How does the plane fly?

The basic thing is to overcome two forces that stick the “bichão” to the earth. The first is air resistance against the plane or any moving object. To overcome it, planes use propellers, turbines or rockets to achieve thrust greater than resistance. The second is the aircraft’s own weight. In this case, it is necessary to create a force more powerful than the weight to push the plane upwards – the thrust. Easy? Not so much, if we remember a principle of physics translated by the Englishman Isaac Newton: every action generates a reaction of the same intensity, but in the opposite direction. That is, whenever the early inventors forced the plane upwards (thrust), the response was an equal force downwards (weight). And the plane did not fly. The solution appeared in another principle of physics, enunciated by the Swiss Daniel Bernoulli: when the speed of air passing over a surface increases, the pressure decreases. Then the engineers designed wings so that air passed faster at the top and slower at the bottom. With that, the pressure on the top of the wing gets smaller, and on the bottom it gets bigger, right? This pressure difference “sucks” the wing upward, generating enough thrust to make the plane lift. In the air, movable paddles help control lateral and up and down movements, as you see below.

Walking on clouds
Pressure difference pushes the aircraft upwards and makes it take off

1. To get an airplane off the ground, the first thing to do is overcome air resistance to moving objects. For this, the aircraft needs to be propelled by propellers, rockets or turbines. The latter perform two actions: first, they suck air in with a large propeller, like a giant exhaust fan.

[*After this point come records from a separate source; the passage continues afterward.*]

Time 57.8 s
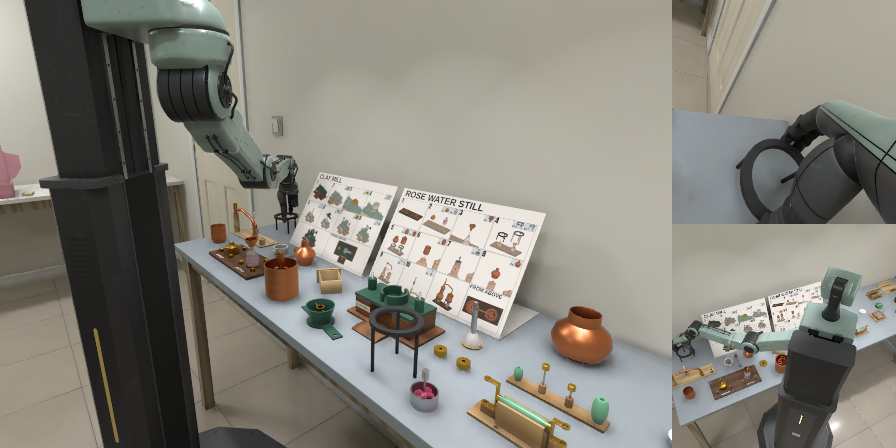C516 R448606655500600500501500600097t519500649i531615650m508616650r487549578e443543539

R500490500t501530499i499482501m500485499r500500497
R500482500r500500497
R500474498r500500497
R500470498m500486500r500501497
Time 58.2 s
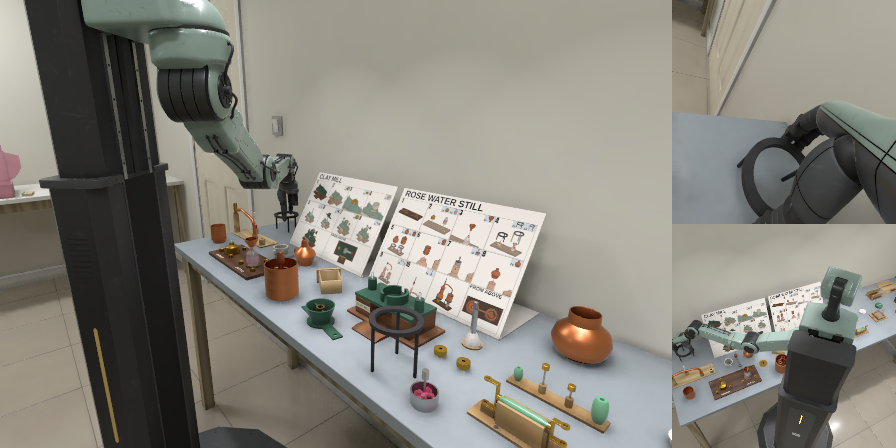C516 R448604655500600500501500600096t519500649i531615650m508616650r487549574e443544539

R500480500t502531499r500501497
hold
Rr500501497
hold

2. After sucking in air, the turbines expel this air from the other side, compressed and accelerated by several smaller propellers. The super-compressed and accelerated air coming out of the turbine generates a force in the opposite direction, which “pushes” the plane forward, making it overcome air resistance.

3. Once air resistance has been overcome, it’s time to overcome the weight of hundreds of tons that holds the plane to the ground. Who will do this are the wings, specially designed to create a powerful thrust (force that pushes the plane upwards)

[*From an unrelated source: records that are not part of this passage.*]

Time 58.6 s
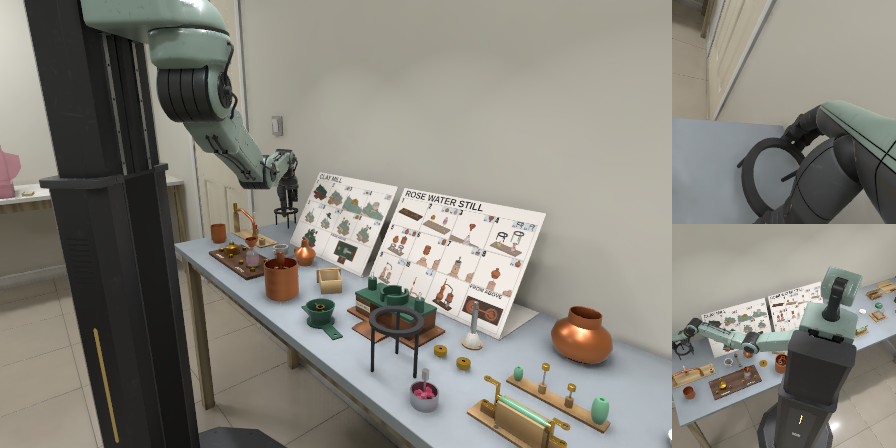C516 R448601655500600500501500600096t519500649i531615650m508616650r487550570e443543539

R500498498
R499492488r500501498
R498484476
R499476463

4. The most used wing on commercial planes has a curved top and a straight bottom. This type of construction induces a difference in speed in the passage of air: the air from above passes faster, as it travels a longer path in the same time as the air from below, which passes more slowly.

5. The difference in velocity in the air passage causes the pressure on top of the wing to be less than that on the bottom. As a result, the weight force (acting toward the ground) becomes less than the buoyant force (acting upward). And the plane starts to fly!

6. So that the pilot can control the angle of ascent or descent and make adjustments to the plane’s speed, the wings have movable blades called flaps. They change the direction of air passage, changing the pressure difference on the wing and, consequently, the thrust of the plane.

7. Finally, the plane does not lose direction thanks to the wing that is standing on the back, the vertical stabilizer. It keeps the aircraft in a straight line. The stabilizer also has a flap, called the rudder, which is moved whenever the pilot wants to turn the aircraft left or right.